Он знал, что это болезнь, приближение запоя, — знал, что он неизбежно наступит, но еще боролся и надеялся, авось, пройдет. Будь под руками водка, он бы немедленно запил, но водки не было, за ней надо было посылать, а что это значит — все знали, и он боялся подавленных улыбок Марыча и прислуги и той особенной торопливости в исполнении его приказаний, которою хотят показать, что они ничего не знают и не подозревают о том, что с этого момента начнется нечто безобразное и унизительное. Когда наступит время, он, после многих терзаний, скажет Марычу возможно непринужденным тоном: "Вот что, Марыч, возьми на столе деньги и купи водки". Марыч растеряется на минуту, заморгает глазами, потом суетливо ответит: "Слушаю-с, сколько прикажете-с? На все-с?" — и с особенною поспешностью в движениях, не глядя на него, выйдет. Потом явится Ирод с графином и закуской. "В кабаке водка нехорошая, — скажет он смущенным голосом, — не угодно ли, у меня первый сорт", — и так же, не глядя в лицо Псалтырина, чтобы не видеть на нем краску стыда, поспешно уйдет.

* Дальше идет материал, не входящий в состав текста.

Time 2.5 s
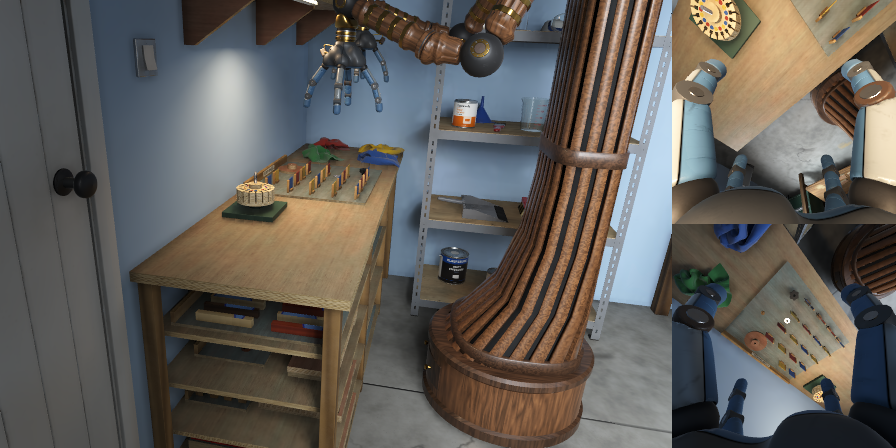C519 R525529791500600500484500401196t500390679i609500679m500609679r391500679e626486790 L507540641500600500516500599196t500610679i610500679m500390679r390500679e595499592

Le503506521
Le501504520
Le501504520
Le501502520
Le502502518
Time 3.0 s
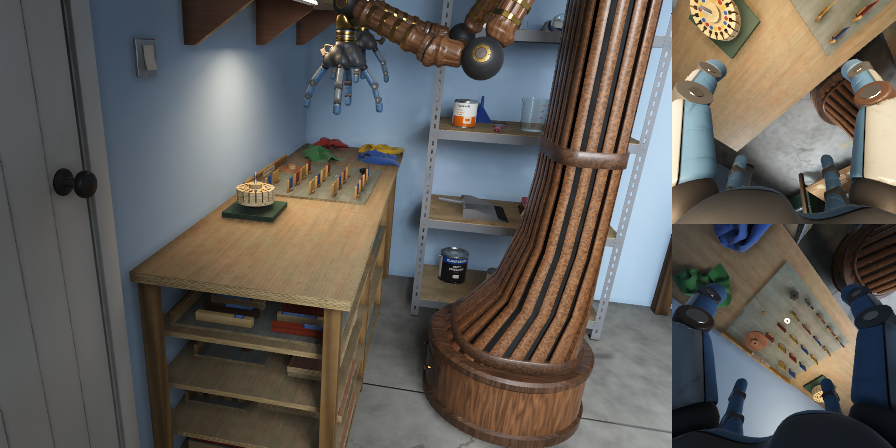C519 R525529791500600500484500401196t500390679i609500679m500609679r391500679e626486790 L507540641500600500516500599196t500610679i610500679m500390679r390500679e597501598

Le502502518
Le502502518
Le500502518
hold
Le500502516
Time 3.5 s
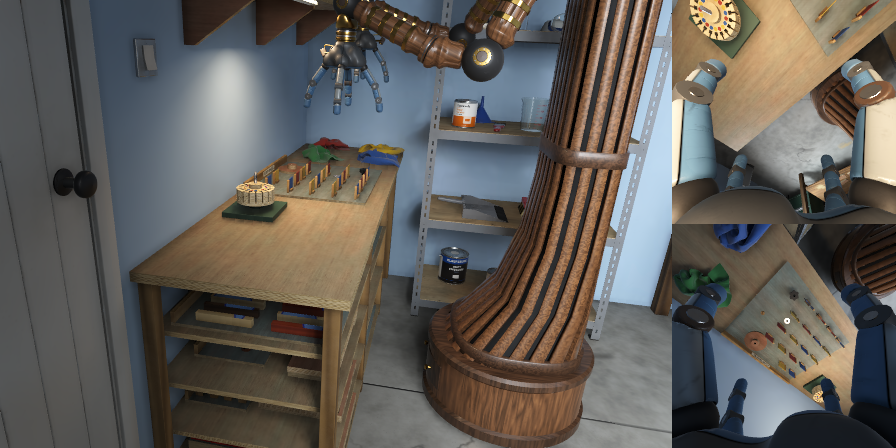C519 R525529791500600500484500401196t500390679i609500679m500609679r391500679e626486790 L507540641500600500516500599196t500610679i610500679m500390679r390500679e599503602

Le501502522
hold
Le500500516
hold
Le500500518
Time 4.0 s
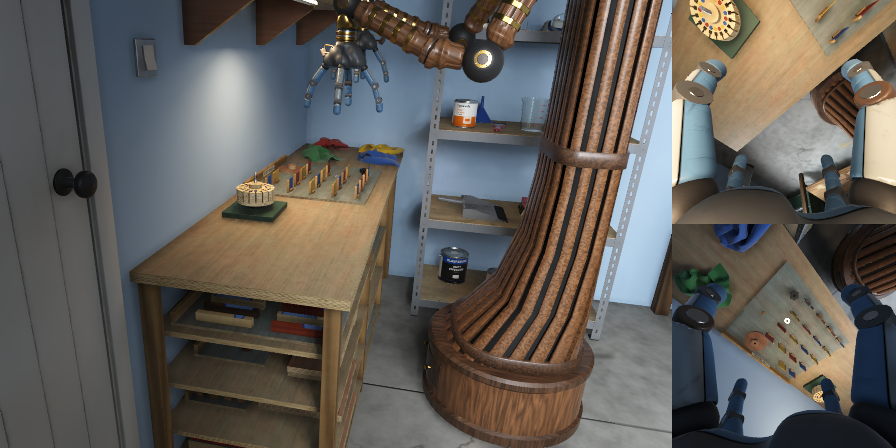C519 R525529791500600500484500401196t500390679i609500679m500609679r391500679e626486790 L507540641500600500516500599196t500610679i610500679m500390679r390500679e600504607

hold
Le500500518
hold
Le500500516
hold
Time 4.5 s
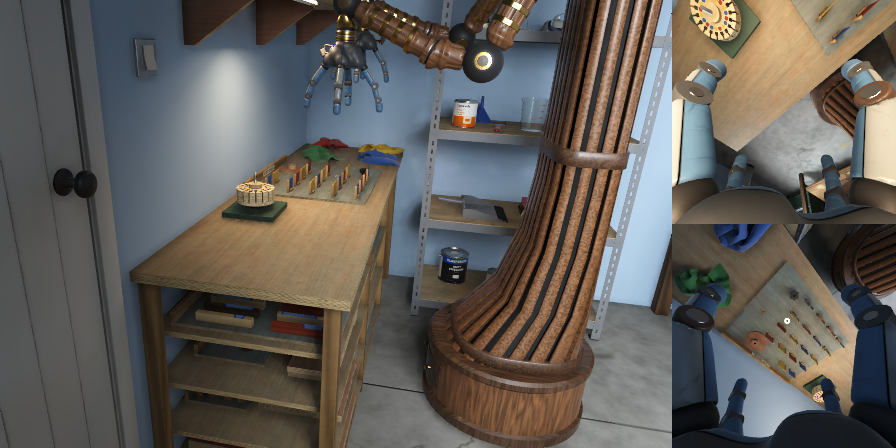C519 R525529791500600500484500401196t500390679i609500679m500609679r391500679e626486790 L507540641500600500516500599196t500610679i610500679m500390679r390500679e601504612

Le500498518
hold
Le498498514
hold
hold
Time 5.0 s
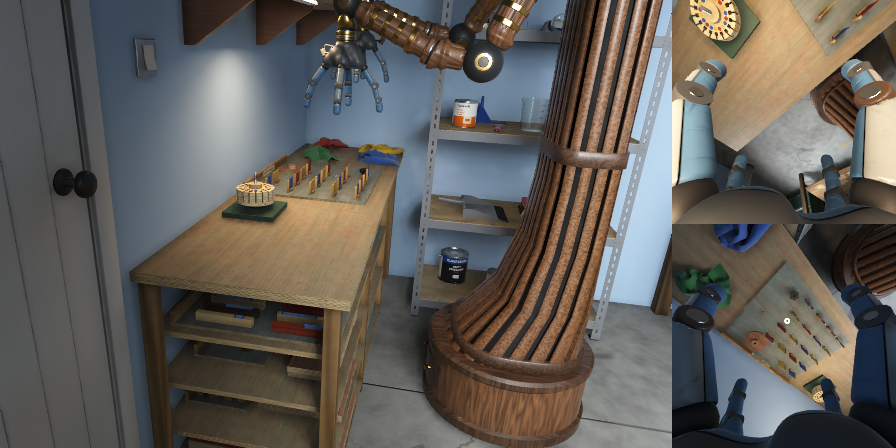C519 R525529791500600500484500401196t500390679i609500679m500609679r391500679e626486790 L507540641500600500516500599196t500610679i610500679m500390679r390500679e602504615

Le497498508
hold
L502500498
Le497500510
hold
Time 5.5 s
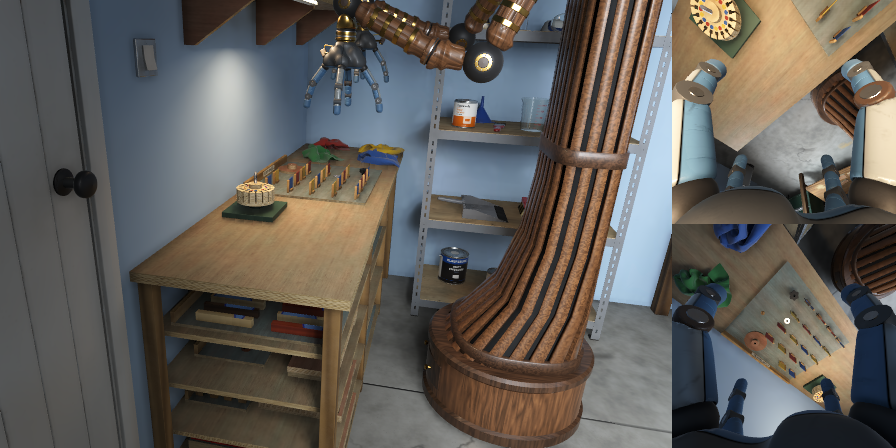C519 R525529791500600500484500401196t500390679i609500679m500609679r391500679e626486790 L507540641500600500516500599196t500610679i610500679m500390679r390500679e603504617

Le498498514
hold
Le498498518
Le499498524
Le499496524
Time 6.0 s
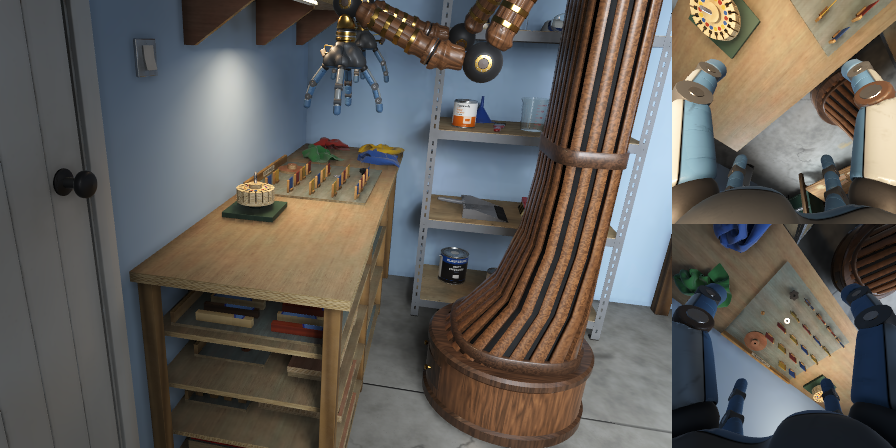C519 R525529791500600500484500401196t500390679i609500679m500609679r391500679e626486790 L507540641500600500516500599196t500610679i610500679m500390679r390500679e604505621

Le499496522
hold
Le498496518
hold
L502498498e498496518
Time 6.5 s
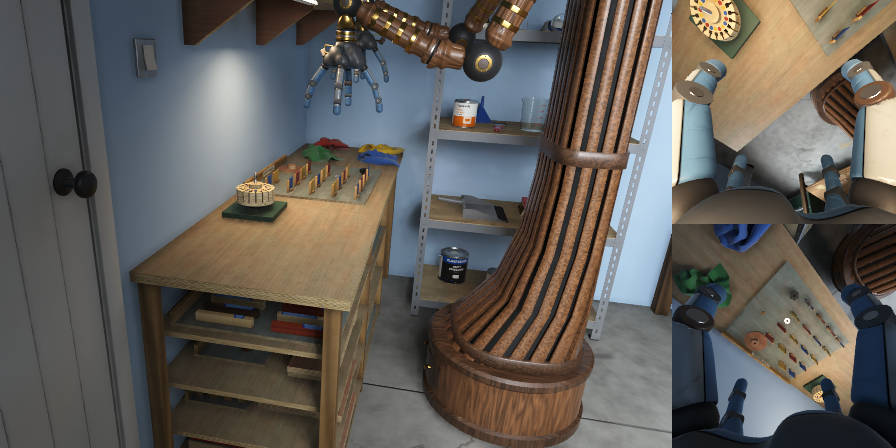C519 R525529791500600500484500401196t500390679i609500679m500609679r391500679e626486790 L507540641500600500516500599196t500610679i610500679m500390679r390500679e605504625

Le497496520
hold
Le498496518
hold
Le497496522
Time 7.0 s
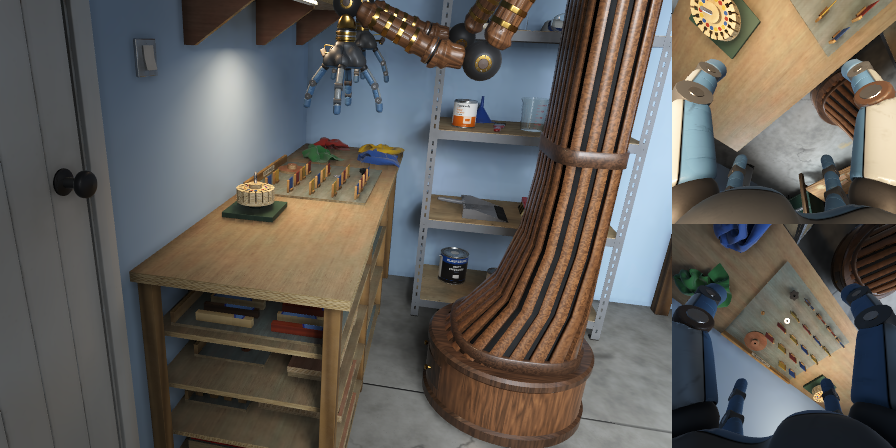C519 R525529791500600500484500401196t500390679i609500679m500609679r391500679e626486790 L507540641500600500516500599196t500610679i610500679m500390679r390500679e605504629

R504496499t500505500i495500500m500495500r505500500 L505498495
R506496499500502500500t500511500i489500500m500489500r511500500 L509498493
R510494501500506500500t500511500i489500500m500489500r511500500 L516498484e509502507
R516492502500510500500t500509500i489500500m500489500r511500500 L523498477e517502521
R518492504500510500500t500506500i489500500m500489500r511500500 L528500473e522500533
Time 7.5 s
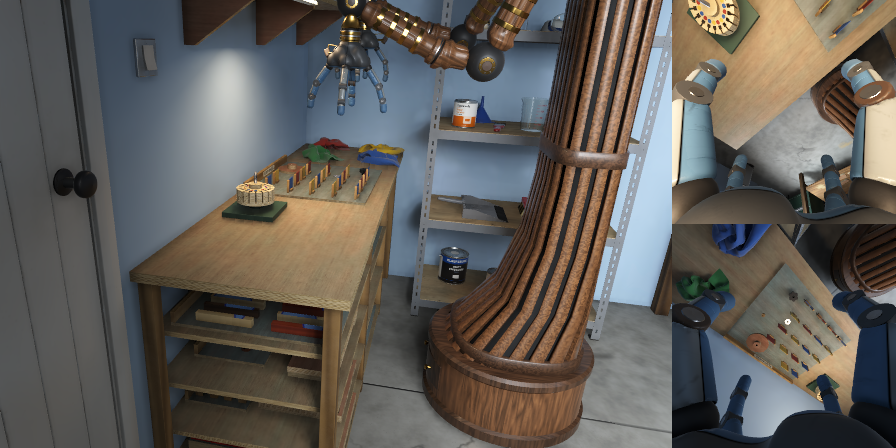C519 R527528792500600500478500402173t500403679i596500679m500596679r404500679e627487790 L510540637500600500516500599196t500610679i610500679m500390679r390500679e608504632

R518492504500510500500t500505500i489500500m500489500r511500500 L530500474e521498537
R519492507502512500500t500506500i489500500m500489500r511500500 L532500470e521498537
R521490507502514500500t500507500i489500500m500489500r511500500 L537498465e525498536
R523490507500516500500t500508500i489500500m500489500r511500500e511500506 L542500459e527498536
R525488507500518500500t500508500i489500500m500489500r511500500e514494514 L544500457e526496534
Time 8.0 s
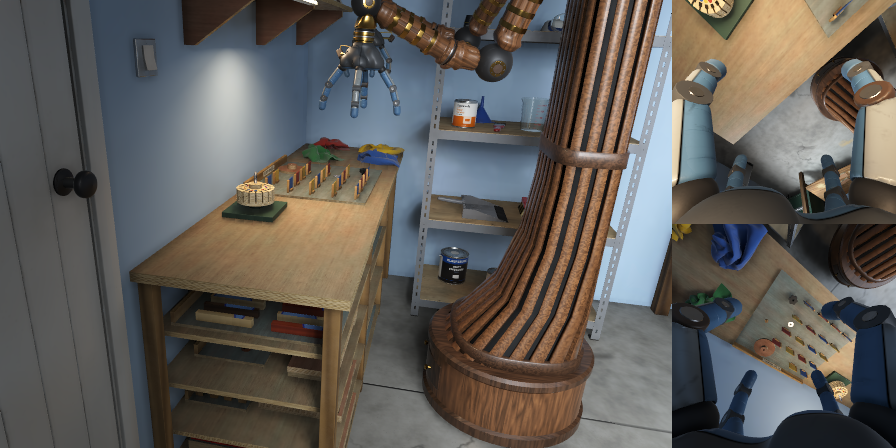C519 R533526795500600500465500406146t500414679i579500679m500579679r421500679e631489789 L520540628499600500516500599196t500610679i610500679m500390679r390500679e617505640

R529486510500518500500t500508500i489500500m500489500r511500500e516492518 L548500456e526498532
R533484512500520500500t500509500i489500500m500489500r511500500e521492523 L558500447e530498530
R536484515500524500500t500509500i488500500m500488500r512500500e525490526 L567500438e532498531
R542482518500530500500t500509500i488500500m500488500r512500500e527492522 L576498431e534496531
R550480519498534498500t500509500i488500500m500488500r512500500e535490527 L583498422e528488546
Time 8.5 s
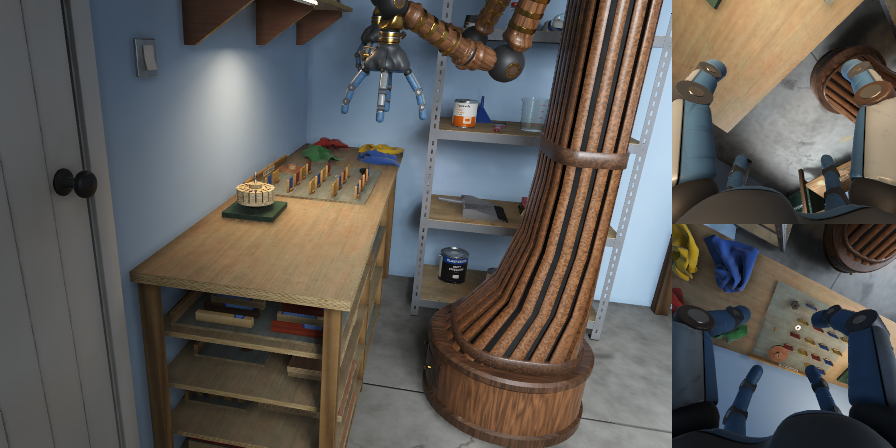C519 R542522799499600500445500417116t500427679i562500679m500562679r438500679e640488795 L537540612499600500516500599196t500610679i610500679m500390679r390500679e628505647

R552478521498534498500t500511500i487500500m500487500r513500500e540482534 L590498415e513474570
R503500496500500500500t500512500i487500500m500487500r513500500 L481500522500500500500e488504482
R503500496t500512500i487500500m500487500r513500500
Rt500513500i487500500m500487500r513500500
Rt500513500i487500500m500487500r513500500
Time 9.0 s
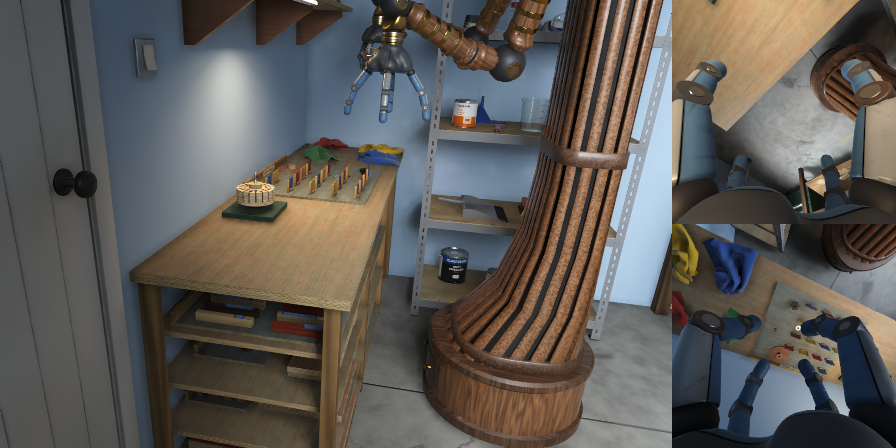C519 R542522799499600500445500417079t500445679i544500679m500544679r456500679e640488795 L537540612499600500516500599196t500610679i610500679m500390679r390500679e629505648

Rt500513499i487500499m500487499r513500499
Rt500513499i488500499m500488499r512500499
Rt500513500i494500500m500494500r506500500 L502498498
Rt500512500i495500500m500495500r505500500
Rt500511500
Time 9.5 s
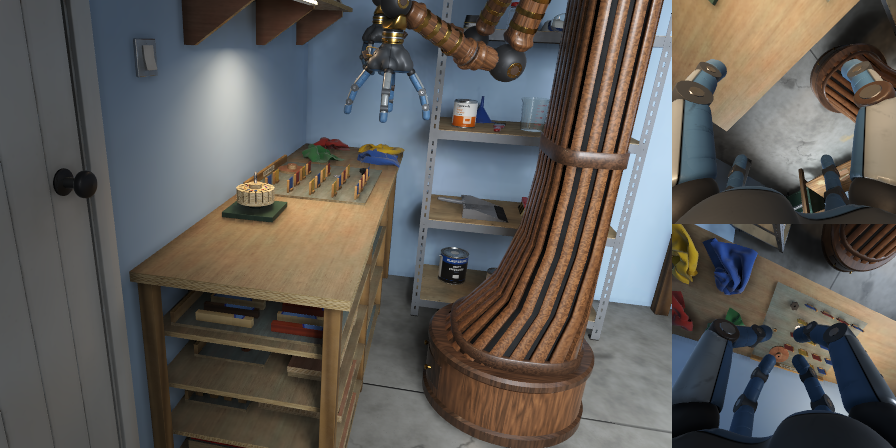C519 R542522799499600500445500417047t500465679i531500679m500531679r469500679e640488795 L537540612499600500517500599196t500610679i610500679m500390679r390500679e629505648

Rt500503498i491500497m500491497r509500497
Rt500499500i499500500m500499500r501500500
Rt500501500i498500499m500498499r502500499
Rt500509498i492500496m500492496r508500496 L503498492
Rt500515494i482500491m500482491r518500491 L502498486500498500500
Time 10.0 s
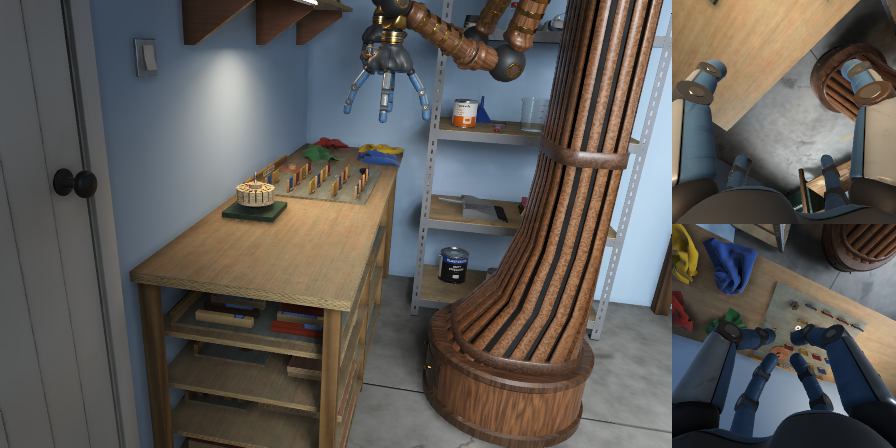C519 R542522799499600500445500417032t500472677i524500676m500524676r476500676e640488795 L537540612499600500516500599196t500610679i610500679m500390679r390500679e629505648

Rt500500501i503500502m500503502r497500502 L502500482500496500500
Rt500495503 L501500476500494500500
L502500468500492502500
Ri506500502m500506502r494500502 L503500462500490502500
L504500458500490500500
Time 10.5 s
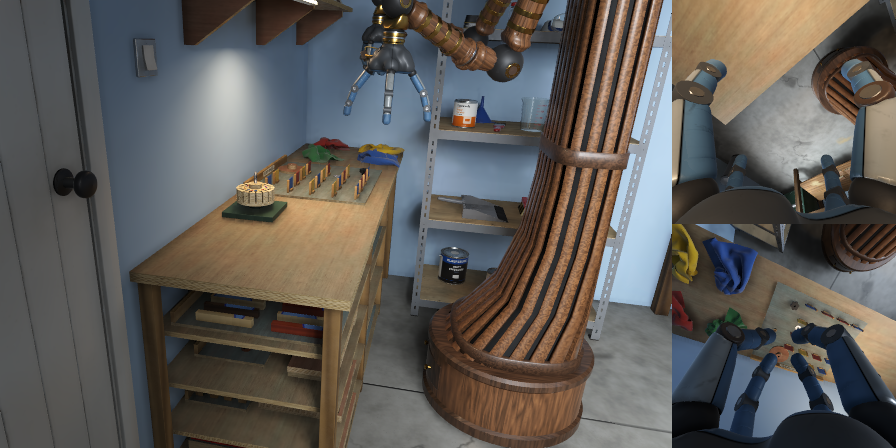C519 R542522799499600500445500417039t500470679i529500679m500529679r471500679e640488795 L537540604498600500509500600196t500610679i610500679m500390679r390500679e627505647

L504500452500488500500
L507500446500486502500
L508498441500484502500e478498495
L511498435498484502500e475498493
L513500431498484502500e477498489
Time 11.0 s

— Нет! — вскричал Псалтырин с исказившимся от страдания лицом, — врете вы, изверги! Не позволю над собой издеваться! Не позволю!..

Но припадок бешеного протеста быстро проходил, и Псалтырин со стоном в изнеможении бросался вниз лицом на кровать, подавленный горьким сознанием, что с роковою неизбежностью он должен будет всю чашу унижения выпить до дна.


VI

Псалтырин запил. Красный, опухший, с безобразными щелями вместо глаз, с мутным, блуждающим взором, немытый, нечесаный, полураздетый, он пил без просыпу уже пятые сутки.

Окно было завешено, в комнате был страшный беспорядок: по полу валялись окурки, крошки хлеба, всюду грязь, пыль, сор. Из-под кровати глядели пустые бутылки, под столом стояла початая четверть водки, на столе графин, рюмка, черный хлеб и соль. Псалтырин в припадке самоуничижения не позволял ни к чему прикасаться.

— Пусть грязно, пусть грязно… Не трогать, не нужно! Чем больше грязи, тем лучше, так и подобает… Свинство так свинство! — кричал он охрипшим голосом, размахивая руками и блуждая бессмысленным взором по сторонам.

Он выкрикивал грязные ругательства, горланил песни, рыдал, кулаком бил себя в грудь и плакал пьяными слезами; в промежутках пил, закусывая одним черным хлебом с солью. Он гнал всех и выносил только Марыча, который ему прислуживал.